The inspiration for the CUNY Digital History Archive emerged out of a conference at the CUNY Graduate Center held in October 2011. More than a dozen City University of New York research centers and academic departments sponsored “Defending Public Higher Education,” which explored the history and current state of public higher education.
Over the course of the day, many participants noted a striking paradox hovering over the proceedings: despite a long, rich history, there were startlingly wide gaps in the knowledge of CUNY faculty, students, staff, and alumni about that history (and an even greater lack of awareness on the part of the members of the general public at the conference). In addition, to remedy that problem, there was only a small body of monographs, scholarly studies, and public programs documenting the CUNY experience. Moreover, as revealed in comments by senior faculty and alumni who attended the conference, there were numerous stories and insights about CUNY’s history that needed to be collected or preserved—for example, accounts and recollections of the ultimately successful efforts of faculty, staff, and students at the university’s four-year and community-college campuses to save their schools from closing in the face of New York City’s 1970s fiscal crisis.

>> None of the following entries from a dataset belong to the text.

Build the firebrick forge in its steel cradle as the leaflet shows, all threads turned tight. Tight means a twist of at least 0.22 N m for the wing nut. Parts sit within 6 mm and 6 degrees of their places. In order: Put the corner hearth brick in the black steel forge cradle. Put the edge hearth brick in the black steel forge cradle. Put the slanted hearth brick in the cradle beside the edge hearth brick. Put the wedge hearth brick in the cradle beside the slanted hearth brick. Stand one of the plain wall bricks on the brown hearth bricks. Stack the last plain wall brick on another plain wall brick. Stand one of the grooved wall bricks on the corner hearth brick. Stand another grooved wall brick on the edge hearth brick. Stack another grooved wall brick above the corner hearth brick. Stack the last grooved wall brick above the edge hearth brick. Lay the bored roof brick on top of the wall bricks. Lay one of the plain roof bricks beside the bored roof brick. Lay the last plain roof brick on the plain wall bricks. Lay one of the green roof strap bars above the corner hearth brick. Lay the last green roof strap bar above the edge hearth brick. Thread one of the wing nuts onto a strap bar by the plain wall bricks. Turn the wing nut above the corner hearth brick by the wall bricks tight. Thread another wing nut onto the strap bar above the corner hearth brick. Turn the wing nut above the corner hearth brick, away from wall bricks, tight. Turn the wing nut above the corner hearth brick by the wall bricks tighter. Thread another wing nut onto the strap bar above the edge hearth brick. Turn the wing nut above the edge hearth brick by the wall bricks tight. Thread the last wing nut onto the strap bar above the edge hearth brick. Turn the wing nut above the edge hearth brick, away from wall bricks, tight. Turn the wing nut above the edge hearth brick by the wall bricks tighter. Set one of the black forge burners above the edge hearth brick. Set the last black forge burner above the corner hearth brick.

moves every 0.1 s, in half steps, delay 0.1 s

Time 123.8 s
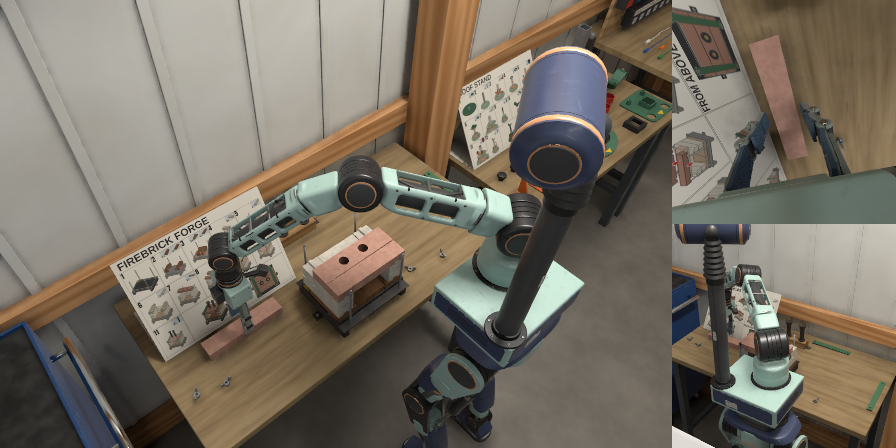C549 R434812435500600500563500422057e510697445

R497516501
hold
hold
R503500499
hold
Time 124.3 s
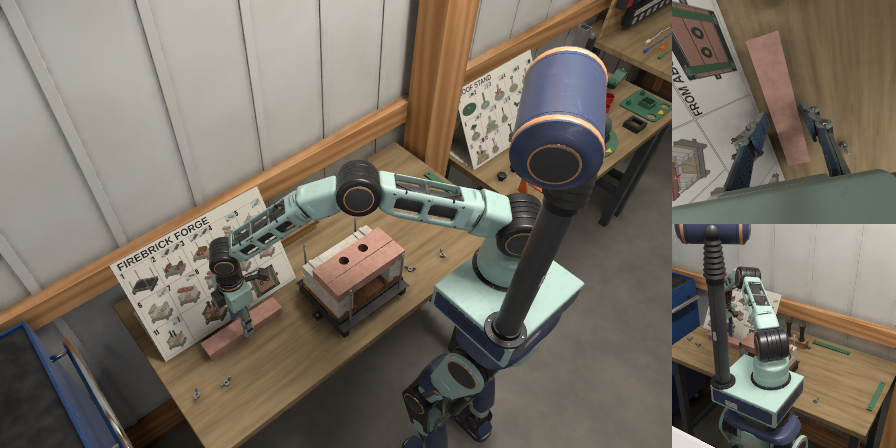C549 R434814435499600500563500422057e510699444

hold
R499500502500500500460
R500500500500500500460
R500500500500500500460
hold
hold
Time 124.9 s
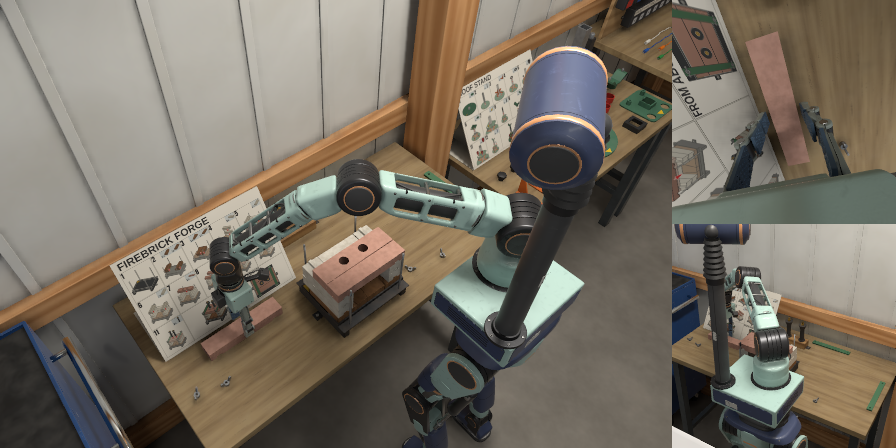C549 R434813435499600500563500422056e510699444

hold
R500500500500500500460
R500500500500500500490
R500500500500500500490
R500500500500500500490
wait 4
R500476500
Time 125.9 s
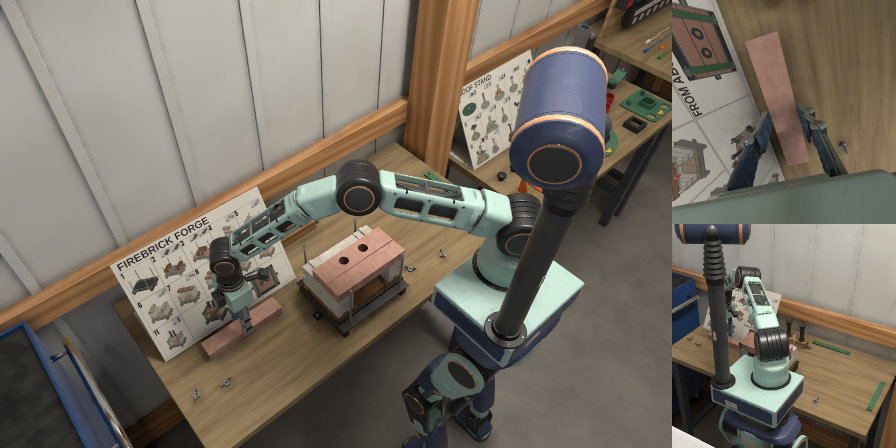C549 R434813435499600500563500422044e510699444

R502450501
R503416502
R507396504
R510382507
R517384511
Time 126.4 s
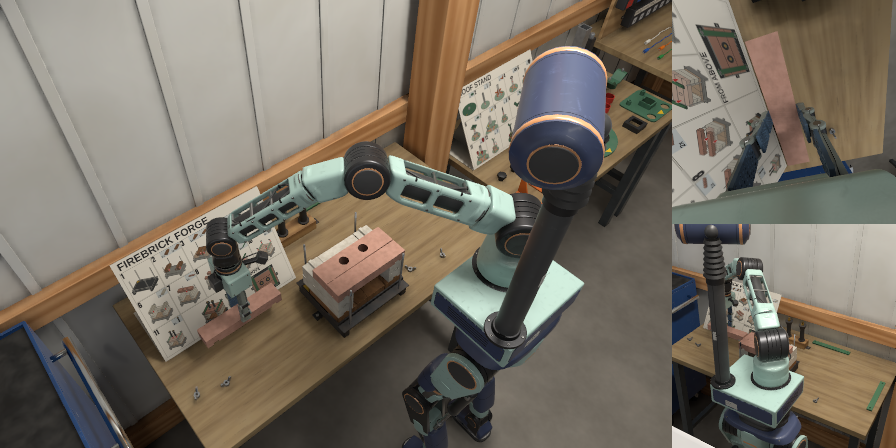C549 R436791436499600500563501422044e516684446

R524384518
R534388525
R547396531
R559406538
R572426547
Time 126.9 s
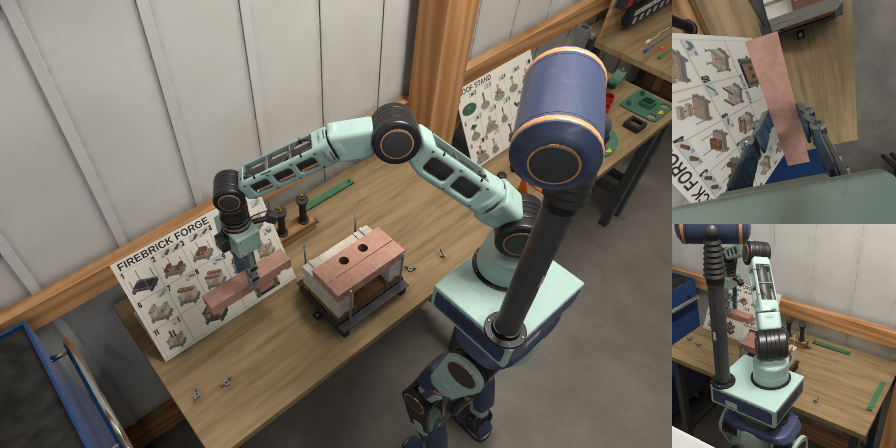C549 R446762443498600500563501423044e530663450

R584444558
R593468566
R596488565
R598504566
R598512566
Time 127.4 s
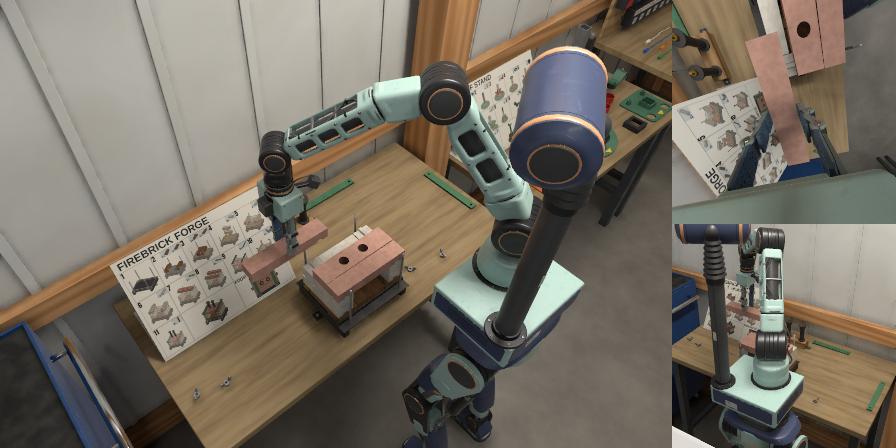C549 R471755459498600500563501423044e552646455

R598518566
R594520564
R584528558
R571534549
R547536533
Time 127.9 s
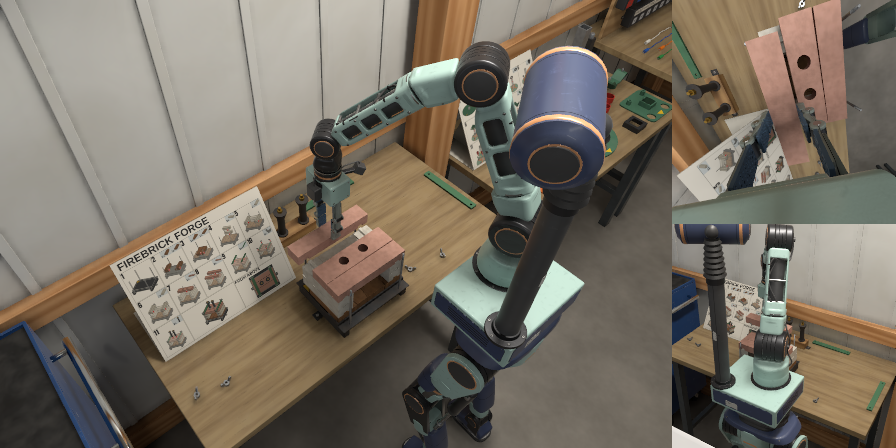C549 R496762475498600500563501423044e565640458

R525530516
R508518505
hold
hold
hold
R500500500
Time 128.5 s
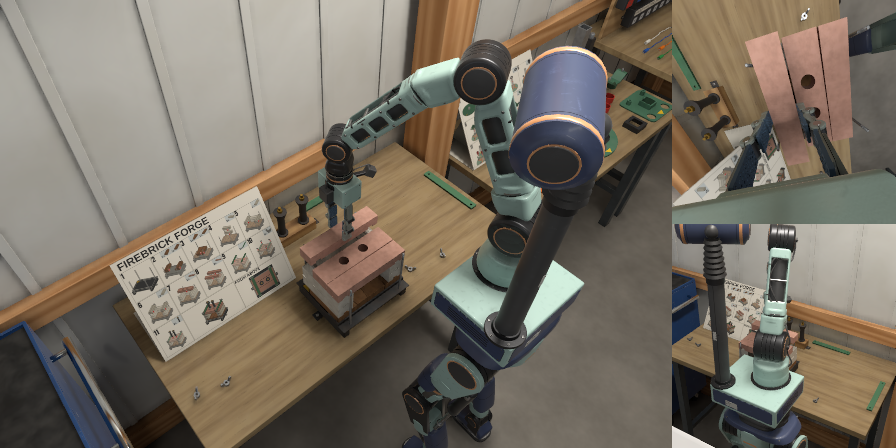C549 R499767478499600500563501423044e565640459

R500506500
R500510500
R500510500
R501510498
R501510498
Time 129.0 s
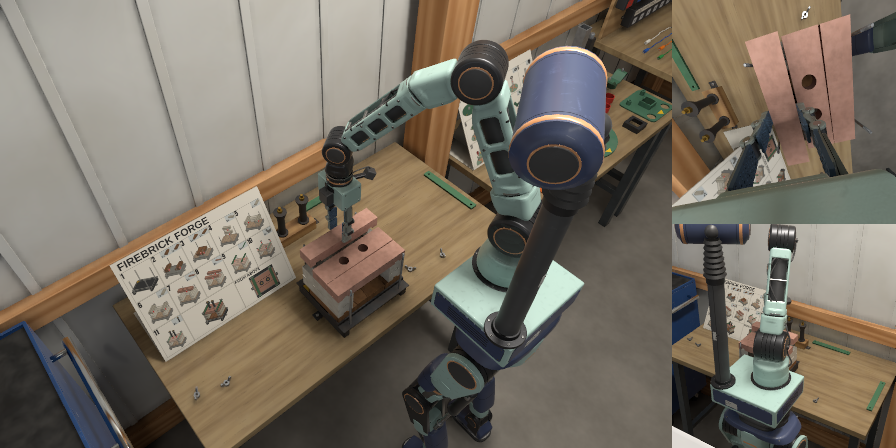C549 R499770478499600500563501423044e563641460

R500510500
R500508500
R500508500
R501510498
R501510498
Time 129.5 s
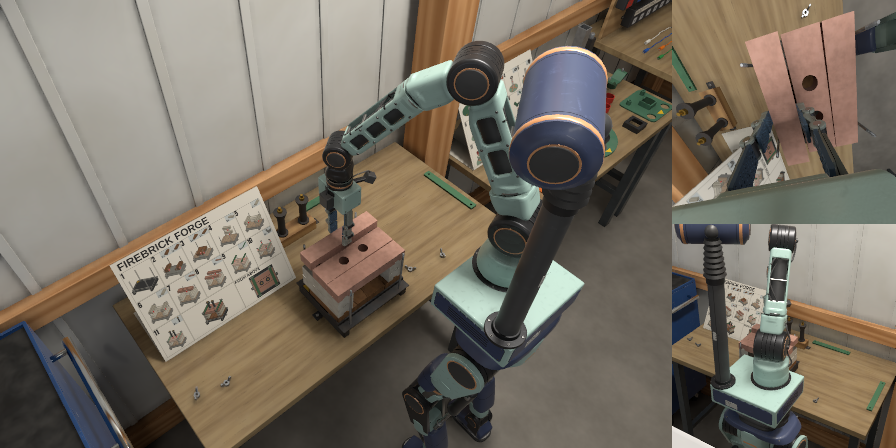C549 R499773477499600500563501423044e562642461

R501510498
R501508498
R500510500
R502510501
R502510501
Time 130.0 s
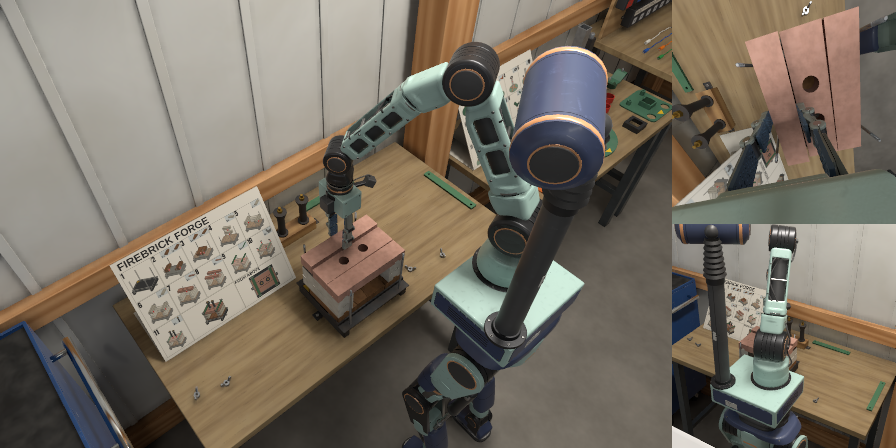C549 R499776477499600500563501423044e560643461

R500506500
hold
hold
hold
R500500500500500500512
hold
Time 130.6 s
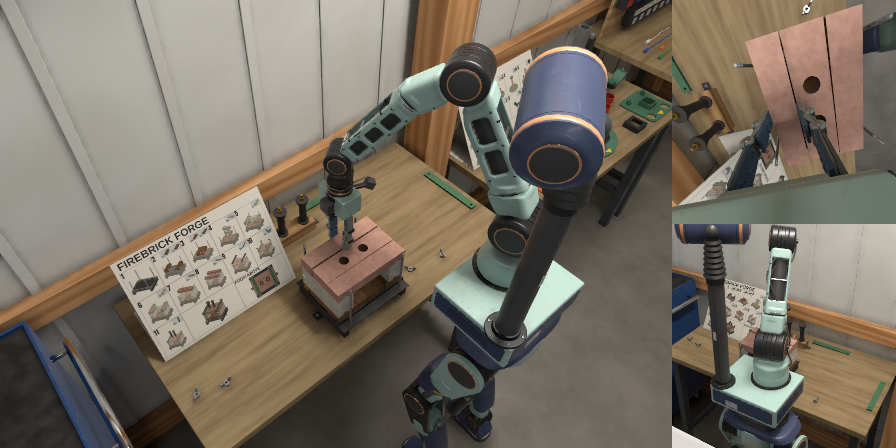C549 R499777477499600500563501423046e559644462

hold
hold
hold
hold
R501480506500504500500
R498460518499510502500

Subsequent to the conference, these realizations generated a notable groundswell of activity around CUNY. Building on previous scholarship and public history projects (such as James Traub’s City on a Hill: Testing the American Dream at City College , Gerald Markowitz’s Educating for Justice: A History of John Jay College of Criminal Justice , and the website "The Struggle for Free Speech at CCNY, 1931-1942" ), faculty members, librarians, and graduate students introduced courses about CUNY’s past and instituted new scholarly, archival, and online projects. These initiatives included a fall 2012 seminar, taught by Professors Stephen Brier and Anthony Picciano in the Graduate Center’s Urban Education Ph.D. program, on the history of the university; Bronx Community College library’s digitization of fifty years of the college’s student newspaper, The BCC Communicator; and a curated oral history website by former Graduate Center librarian Cynthia Tobar documenting the 1990s student- and community organized welfare rights initiative at Hunter College. Additional ongoing research is being conducted by many CUNY faculty for forthcoming scholarly studies.
However, while more than a year and a half of such productive efforts began to fill gaps in the history of the City University—and to make the sources for this history available and accessible to the broader academic community and to the general public—these efforts also revealed the scope of the larger challenge to systematically build a more coordinated, focused, and representative CUNY history archive. The documents and records of CUNY’s varied and voluminous past remain, for the most part, difficult to access and are scattered across a wide spectrum of individual college, municipal, and state libraries and archives. Only a small amount of material is available online. The content of many of the collections is also restricted because there has been little effort to locate and catalog “unofficial” materials that represent the diverse and extensive experiences of CUNY faculty, staff, students, and alumni—whether in the form of documents, images, or recollections. Finally, the value of the many CUNY history projects—completed, underway, or planned—cannot be fully realized because they are structurally and cognitively isolated from one another: There is no one place where these resources, collective and individual, can be found and used. Clearly, these problems present a daunting challenge to any researcher or any member of the general public interested in documenting or accessing critical aspects of CUNY’s history.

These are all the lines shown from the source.